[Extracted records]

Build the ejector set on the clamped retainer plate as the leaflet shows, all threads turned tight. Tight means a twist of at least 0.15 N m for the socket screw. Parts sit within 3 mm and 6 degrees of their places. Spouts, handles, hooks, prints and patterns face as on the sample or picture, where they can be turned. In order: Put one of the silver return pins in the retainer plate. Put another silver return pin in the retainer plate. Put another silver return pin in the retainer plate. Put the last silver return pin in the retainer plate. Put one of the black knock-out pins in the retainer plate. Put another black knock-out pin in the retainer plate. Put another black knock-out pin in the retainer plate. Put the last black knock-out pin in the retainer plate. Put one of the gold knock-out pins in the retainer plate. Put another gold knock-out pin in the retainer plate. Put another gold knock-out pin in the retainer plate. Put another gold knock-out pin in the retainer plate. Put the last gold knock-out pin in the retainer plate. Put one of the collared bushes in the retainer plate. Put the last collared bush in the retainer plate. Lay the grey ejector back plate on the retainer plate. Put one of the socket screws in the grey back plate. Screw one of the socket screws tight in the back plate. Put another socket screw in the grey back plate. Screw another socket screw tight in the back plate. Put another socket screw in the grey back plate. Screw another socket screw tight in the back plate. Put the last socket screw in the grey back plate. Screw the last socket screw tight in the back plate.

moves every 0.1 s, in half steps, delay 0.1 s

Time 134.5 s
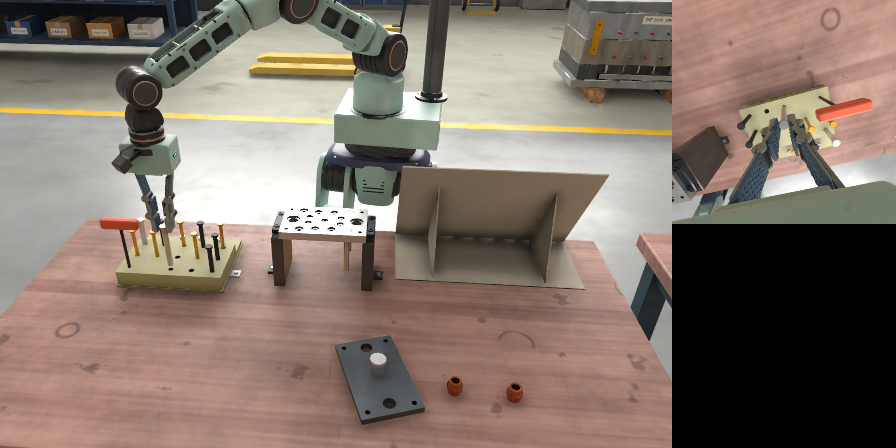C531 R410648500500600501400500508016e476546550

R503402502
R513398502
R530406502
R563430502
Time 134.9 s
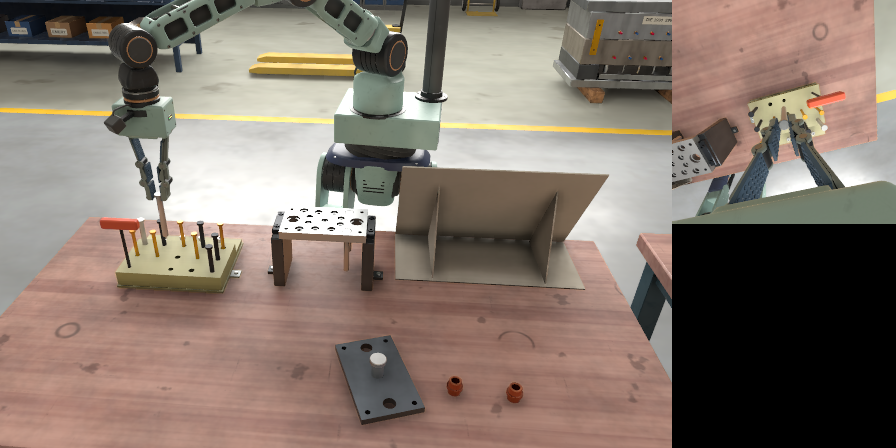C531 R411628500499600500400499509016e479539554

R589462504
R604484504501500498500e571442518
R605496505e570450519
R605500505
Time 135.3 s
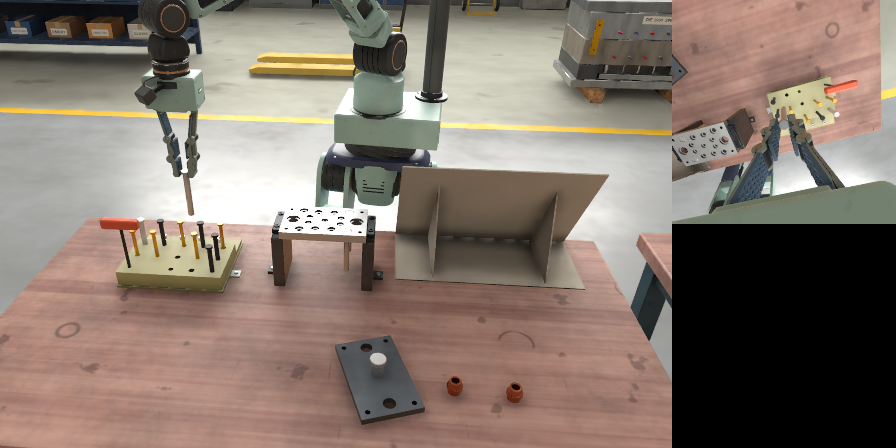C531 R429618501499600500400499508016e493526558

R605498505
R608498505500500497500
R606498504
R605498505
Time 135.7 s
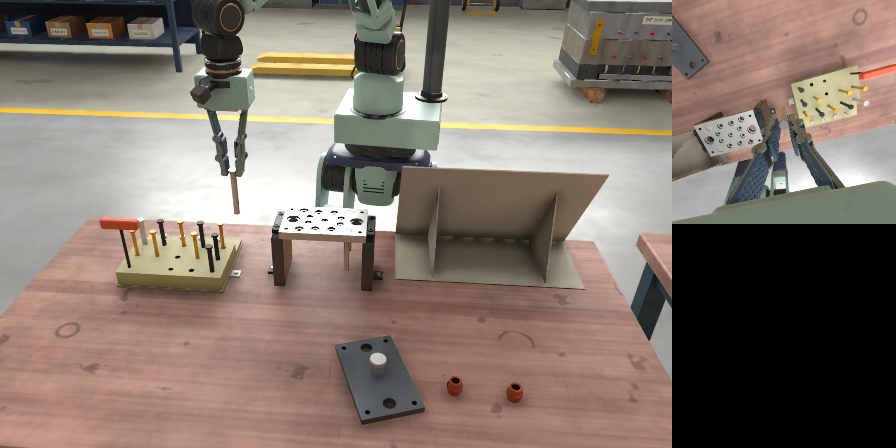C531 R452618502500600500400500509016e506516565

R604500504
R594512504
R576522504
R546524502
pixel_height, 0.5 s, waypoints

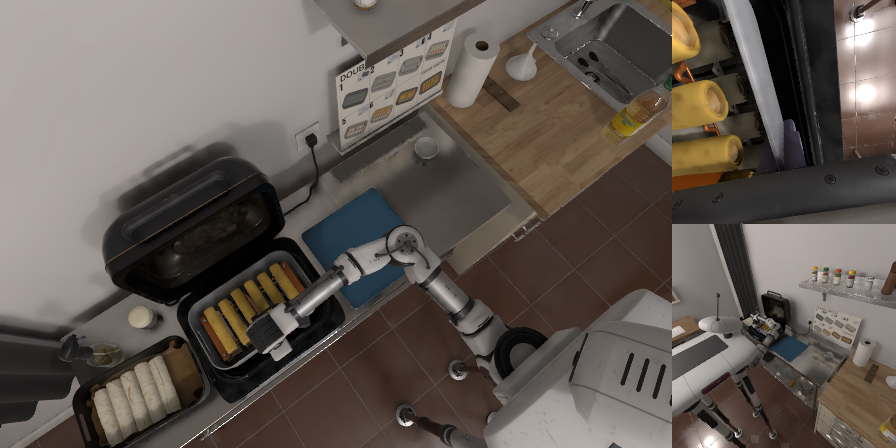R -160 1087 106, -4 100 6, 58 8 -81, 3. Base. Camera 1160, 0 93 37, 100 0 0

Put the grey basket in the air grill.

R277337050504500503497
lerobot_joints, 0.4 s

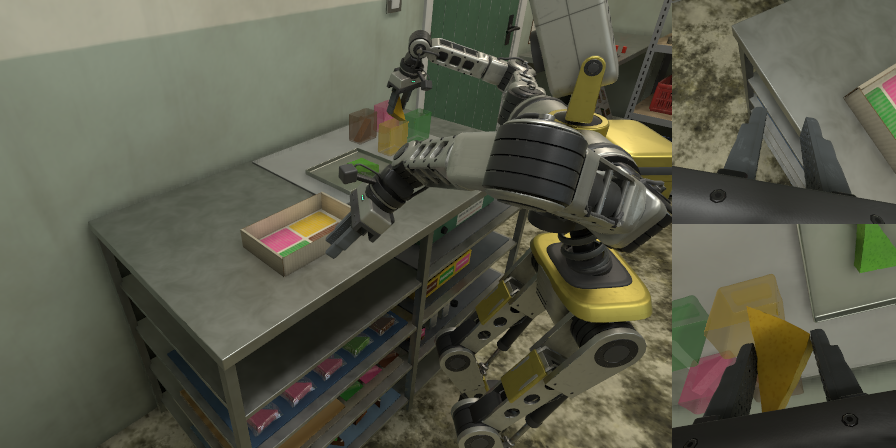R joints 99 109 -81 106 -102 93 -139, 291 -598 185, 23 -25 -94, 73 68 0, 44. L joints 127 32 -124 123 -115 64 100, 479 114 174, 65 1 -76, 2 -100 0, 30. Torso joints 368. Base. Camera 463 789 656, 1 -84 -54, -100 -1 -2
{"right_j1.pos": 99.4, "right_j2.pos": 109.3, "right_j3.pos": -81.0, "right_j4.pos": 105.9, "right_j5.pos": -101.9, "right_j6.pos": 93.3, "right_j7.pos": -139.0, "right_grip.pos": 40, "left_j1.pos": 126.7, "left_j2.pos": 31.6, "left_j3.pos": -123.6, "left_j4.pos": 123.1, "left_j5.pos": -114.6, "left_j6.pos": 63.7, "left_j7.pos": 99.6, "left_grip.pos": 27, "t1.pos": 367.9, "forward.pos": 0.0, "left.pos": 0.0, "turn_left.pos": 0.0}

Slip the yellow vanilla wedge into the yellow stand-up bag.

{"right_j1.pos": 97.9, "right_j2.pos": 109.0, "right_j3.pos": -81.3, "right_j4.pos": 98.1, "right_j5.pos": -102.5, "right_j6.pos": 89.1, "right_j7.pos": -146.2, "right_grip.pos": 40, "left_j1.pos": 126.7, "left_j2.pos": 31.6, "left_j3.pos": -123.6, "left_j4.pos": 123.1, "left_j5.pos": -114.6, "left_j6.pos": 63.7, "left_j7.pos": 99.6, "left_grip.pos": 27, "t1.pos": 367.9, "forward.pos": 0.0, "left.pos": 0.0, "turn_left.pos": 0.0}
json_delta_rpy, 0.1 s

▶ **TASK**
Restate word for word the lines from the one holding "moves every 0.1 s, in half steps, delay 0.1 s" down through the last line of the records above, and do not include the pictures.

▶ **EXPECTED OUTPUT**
moves every 0.1 s, in half steps, delay 0.1 s

Time 134.5 s
C531 R410648500500600501400500508016e476546550

R503402502
R513398502
R530406502
R563430502
Time 134.9 s
C531 R411628500499600500400499509016e479539554

R589462504
R604484504501500498500e571442518
R605496505e570450519
R605500505
Time 135.3 s
C531 R429618501499600500400499508016e493526558

R605498505
R608498505500500497500
R606498504
R605498505
Time 135.7 s
C531 R452618502500600500400500509016e506516565

R604500504
R594512504
R576522504
R546524502
pixel_height, 0.5 s, waypoints

R -160 1087 106, -4 100 6, 58 8 -81, 3. Base. Camera 1160, 0 93 37, 100 0 0

Put the grey basket in the air grill.

R277337050504500503497
lerobot_joints, 0.4 s

R joints 99 109 -81 106 -102 93 -139, 291 -598 185, 23 -25 -94, 73 68 0, 44. L joints 127 32 -124 123 -115 64 100, 479 114 174, 65 1 -76, 2 -100 0, 30. Torso joints 368. Base. Camera 463 789 656, 1 -84 -54, -100 -1 -2
{"right_j1.pos": 99.4, "right_j2.pos": 109.3, "right_j3.pos": -81.0, "right_j4.pos": 105.9, "right_j5.pos": -101.9, "right_j6.pos": 93.3, "right_j7.pos": -139.0, "right_grip.pos": 40, "left_j1.pos": 126.7, "left_j2.pos": 31.6, "left_j3.pos": -123.6, "left_j4.pos": 123.1, "left_j5.pos": -114.6, "left_j6.pos": 63.7, "left_j7.pos": 99.6, "left_grip.pos": 27, "t1.pos": 367.9, "forward.pos": 0.0, "left.pos": 0.0, "turn_left.pos": 0.0}

Slip the yellow vanilla wedge into the yellow stand-up bag.

{"right_j1.pos": 97.9, "right_j2.pos": 109.0, "right_j3.pos": -81.3, "right_j4.pos": 98.1, "right_j5.pos": -102.5, "right_j6.pos": 89.1, "right_j7.pos": -146.2, "right_grip.pos": 40, "left_j1.pos": 126.7, "left_j2.pos": 31.6, "left_j3.pos": -123.6, "left_j4.pos": 123.1, "left_j5.pos": -114.6, "left_j6.pos": 63.7, "left_j7.pos": 99.6, "left_grip.pos": 27, "t1.pos": 367.9, "forward.pos": 0.0, "left.pos": 0.0, "turn_left.pos": 0.0}
json_delta_rpy, 0.1 s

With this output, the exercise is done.